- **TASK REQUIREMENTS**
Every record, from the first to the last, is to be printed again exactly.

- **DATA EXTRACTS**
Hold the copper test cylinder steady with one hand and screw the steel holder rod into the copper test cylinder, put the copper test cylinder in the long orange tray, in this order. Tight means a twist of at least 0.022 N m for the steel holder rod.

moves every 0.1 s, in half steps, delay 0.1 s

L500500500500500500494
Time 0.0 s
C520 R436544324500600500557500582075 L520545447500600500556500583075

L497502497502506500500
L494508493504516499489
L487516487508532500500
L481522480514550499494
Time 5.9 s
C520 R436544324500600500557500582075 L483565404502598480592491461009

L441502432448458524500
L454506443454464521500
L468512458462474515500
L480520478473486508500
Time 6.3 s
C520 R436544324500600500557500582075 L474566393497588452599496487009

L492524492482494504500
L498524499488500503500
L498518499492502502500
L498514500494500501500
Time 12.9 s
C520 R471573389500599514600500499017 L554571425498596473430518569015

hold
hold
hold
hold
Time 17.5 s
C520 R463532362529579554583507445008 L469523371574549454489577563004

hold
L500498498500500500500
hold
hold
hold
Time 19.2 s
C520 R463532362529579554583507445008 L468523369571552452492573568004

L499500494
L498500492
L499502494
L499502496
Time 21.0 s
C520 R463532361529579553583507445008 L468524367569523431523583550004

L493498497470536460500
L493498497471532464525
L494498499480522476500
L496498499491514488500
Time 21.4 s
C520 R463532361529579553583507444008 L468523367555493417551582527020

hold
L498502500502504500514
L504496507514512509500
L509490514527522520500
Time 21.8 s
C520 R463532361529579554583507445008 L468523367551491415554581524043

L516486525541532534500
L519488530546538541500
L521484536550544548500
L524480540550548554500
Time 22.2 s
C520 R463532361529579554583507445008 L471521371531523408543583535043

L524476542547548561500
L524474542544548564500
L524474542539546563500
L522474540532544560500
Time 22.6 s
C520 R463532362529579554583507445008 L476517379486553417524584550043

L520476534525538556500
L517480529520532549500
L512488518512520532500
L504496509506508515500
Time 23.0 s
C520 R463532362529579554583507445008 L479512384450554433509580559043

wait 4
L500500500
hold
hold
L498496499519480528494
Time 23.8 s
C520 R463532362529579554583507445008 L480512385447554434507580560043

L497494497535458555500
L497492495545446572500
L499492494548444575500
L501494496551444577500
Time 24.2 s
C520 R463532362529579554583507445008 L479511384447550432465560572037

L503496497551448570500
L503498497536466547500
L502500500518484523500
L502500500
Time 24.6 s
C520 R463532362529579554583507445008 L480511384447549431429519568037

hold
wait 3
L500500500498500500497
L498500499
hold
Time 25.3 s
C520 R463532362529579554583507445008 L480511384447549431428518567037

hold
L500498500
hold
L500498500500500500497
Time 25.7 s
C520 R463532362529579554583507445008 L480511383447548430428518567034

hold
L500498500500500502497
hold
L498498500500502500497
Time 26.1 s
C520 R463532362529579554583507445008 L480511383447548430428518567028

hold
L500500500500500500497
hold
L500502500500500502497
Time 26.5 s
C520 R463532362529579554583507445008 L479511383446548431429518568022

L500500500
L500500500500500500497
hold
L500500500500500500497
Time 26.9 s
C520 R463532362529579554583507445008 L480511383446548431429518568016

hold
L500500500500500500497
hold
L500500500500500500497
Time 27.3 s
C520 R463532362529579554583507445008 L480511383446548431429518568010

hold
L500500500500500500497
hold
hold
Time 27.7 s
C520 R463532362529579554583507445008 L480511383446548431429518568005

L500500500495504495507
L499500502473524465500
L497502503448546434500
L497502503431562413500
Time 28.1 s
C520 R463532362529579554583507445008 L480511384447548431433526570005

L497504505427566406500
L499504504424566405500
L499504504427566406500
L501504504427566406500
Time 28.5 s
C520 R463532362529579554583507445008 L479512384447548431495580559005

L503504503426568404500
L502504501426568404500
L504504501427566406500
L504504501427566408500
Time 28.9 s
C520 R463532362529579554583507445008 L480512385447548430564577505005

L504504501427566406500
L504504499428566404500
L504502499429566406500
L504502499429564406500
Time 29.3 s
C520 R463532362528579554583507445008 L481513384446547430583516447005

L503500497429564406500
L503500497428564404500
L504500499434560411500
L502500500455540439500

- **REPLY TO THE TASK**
Hold the copper test cylinder steady with one hand and screw the steel holder rod into the copper test cylinder, put the copper test cylinder in the long orange tray, in this order. Tight means a twist of at least 0.022 N m for the steel holder rod.

moves every 0.1 s, in half steps, delay 0.1 s

L500500500500500500494
Time 0.0 s
C520 R436544324500600500557500582075 L520545447500600500556500583075

L497502497502506500500
L494508493504516499489
L487516487508532500500
L481522480514550499494
Time 5.9 s
C520 R436544324500600500557500582075 L483565404502598480592491461009

L441502432448458524500
L454506443454464521500
L468512458462474515500
L480520478473486508500
Time 6.3 s
C520 R436544324500600500557500582075 L474566393497588452599496487009

L492524492482494504500
L498524499488500503500
L498518499492502502500
L498514500494500501500
Time 12.9 s
C520 R471573389500599514600500499017 L554571425498596473430518569015

hold
hold
hold
hold
Time 17.5 s
C520 R463532362529579554583507445008 L469523371574549454489577563004

hold
L500498498500500500500
hold
hold
hold
Time 19.2 s
C520 R463532362529579554583507445008 L468523369571552452492573568004

L499500494
L498500492
L499502494
L499502496
Time 21.0 s
C520 R463532361529579553583507445008 L468524367569523431523583550004

L493498497470536460500
L493498497471532464525
L494498499480522476500
L496498499491514488500
Time 21.4 s
C520 R463532361529579553583507444008 L468523367555493417551582527020

hold
L498502500502504500514
L504496507514512509500
L509490514527522520500
Time 21.8 s
C520 R463532361529579554583507445008 L468523367551491415554581524043

L516486525541532534500
L519488530546538541500
L521484536550544548500
L524480540550548554500
Time 22.2 s
C520 R463532361529579554583507445008 L471521371531523408543583535043

L524476542547548561500
L524474542544548564500
L524474542539546563500
L522474540532544560500
Time 22.6 s
C520 R463532362529579554583507445008 L476517379486553417524584550043

L520476534525538556500
L517480529520532549500
L512488518512520532500
L504496509506508515500
Time 23.0 s
C520 R463532362529579554583507445008 L479512384450554433509580559043

wait 4
L500500500
hold
hold
L498496499519480528494
Time 23.8 s
C520 R463532362529579554583507445008 L480512385447554434507580560043

L497494497535458555500
L497492495545446572500
L499492494548444575500
L501494496551444577500
Time 24.2 s
C520 R463532362529579554583507445008 L479511384447550432465560572037

L503496497551448570500
L503498497536466547500
L502500500518484523500
L502500500
Time 24.6 s
C520 R463532362529579554583507445008 L480511384447549431429519568037

hold
wait 3
L500500500498500500497
L498500499
hold
Time 25.3 s
C520 R463532362529579554583507445008 L480511384447549431428518567037

hold
L500498500
hold
L500498500500500500497
Time 25.7 s
C520 R463532362529579554583507445008 L480511383447548430428518567034

hold
L500498500500500502497
hold
L498498500500502500497
Time 26.1 s
C520 R463532362529579554583507445008 L480511383447548430428518567028

hold
L500500500500500500497
hold
L500502500500500502497
Time 26.5 s
C520 R463532362529579554583507445008 L479511383446548431429518568022

L500500500
L500500500500500500497
hold
L500500500500500500497
Time 26.9 s
C520 R463532362529579554583507445008 L480511383446548431429518568016

hold
L500500500500500500497
hold
L500500500500500500497
Time 27.3 s
C520 R463532362529579554583507445008 L480511383446548431429518568010

hold
L500500500500500500497
hold
hold
Time 27.7 s
C520 R463532362529579554583507445008 L480511383446548431429518568005

L500500500495504495507
L499500502473524465500
L497502503448546434500
L497502503431562413500
Time 28.1 s
C520 R463532362529579554583507445008 L480511384447548431433526570005

L497504505427566406500
L499504504424566405500
L499504504427566406500
L501504504427566406500
Time 28.5 s
C520 R463532362529579554583507445008 L479512384447548431495580559005

L503504503426568404500
L502504501426568404500
L504504501427566406500
L504504501427566408500
Time 28.9 s
C520 R463532362529579554583507445008 L480512385447548430564577505005

L504504501427566406500
L504504499428566404500
L504502499429566406500
L504502499429564406500
Time 29.3 s
C520 R463532362528579554583507445008 L481513384446547430583516447005

L503500497429564406500
L503500497428564404500
L504500499434560411500
L502500500455540439500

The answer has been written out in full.